I have eight-year-olds.
I have two of them right now.
They have no idea what bills are being passed.
The state legislature?
Let's go to the state capitol and lobby over bills?
They're not thinking about that.
You know what my son is thinking about?
He's thinking about he wants to go outside and run around and wrestle around with his brother.
And throw rocks at various objects.
They could go outside, and that's an afternoon.
I mean, just picking up rocks and throwing them at trees.
I've told them, don't throw them at anything that's alive, but other than that, throw all you want.
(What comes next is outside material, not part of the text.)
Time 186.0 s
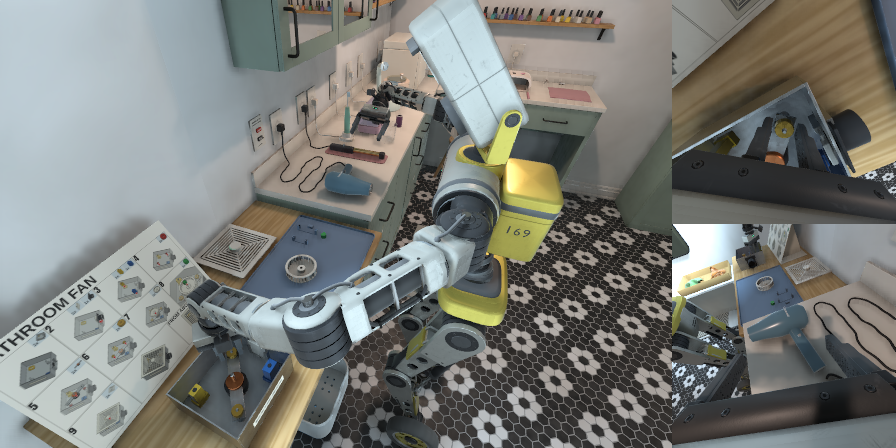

That's what they're thinking about.
No eight-year-old.
So we're supposed to believe that this eight-year-old has chosen to become a political advocate, has chosen to be the face of transgender rights in Texas, just like we're supposed to believe that at four years old, this boy discovered his inner female identity.
And that mother says, well, there's a difference between saying, I want to be a girl and I am a girl.
Yeah, really?
What's the difference exactly?
What is the difference when a four-year-old says it?
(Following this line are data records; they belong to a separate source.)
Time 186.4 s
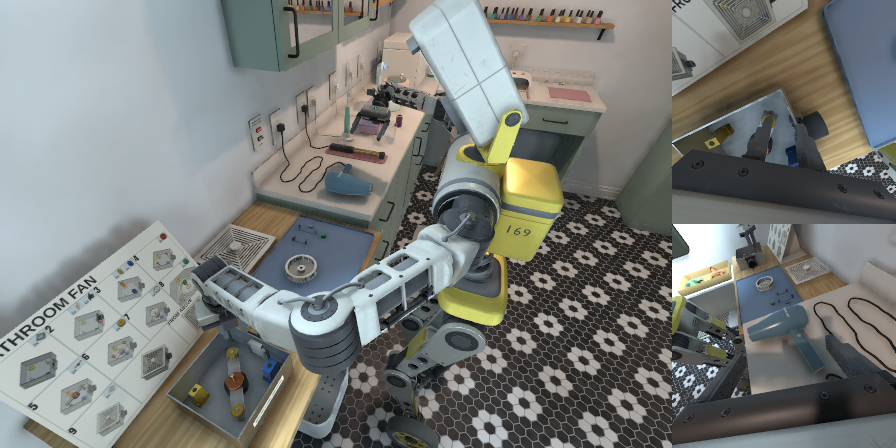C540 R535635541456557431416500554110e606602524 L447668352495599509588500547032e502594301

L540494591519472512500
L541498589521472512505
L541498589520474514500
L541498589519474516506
Is there a difference when a four-year-old says, I am a lion versus I want to be a lion?
There's no response.
This, of course, is the point that we on the sane side have been making.
One of the points, which is that little kids have no concept of their own identity.
They have extremely active imaginations.
They get into phases that can last sometimes for months or years even.
And sometimes kind of weird phases where they get really obsessed with a certain idea or concept or imaginary thing.
That's all perfectly normal for kids.
Which is why a young child can claim to be an animal or a superhero or some sort of mythological being and really believe it on some level.
Because to them, the distinction between playing pretend, between using your imagination and reality, there is really no distinction.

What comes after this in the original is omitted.